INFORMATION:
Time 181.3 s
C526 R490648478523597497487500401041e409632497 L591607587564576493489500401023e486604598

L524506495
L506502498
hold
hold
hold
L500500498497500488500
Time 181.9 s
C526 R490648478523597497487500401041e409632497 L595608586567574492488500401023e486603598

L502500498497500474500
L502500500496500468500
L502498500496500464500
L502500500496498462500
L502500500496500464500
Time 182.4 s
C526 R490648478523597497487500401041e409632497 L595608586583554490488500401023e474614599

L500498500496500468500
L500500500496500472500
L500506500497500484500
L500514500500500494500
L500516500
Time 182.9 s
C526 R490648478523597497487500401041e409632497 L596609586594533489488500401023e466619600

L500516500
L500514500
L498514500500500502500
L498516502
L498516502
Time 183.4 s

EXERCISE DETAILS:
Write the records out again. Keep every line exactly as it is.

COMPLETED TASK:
Time 181.3 s
C526 R490648478523597497487500401041e409632497 L591607587564576493489500401023e486604598

L524506495
L506502498
hold
hold
hold
L500500498497500488500
Time 181.9 s
C526 R490648478523597497487500401041e409632497 L595608586567574492488500401023e486603598

L502500498497500474500
L502500500496500468500
L502498500496500464500
L502500500496498462500
L502500500496500464500
Time 182.4 s
C526 R490648478523597497487500401041e409632497 L595608586583554490488500401023e474614599

L500498500496500468500
L500500500496500472500
L500506500497500484500
L500514500500500494500
L500516500
Time 182.9 s
C526 R490648478523597497487500401041e409632497 L596609586594533489488500401023e466619600

L500516500
L500514500
L498514500500500502500
L498516502
L498516502
Time 183.4 s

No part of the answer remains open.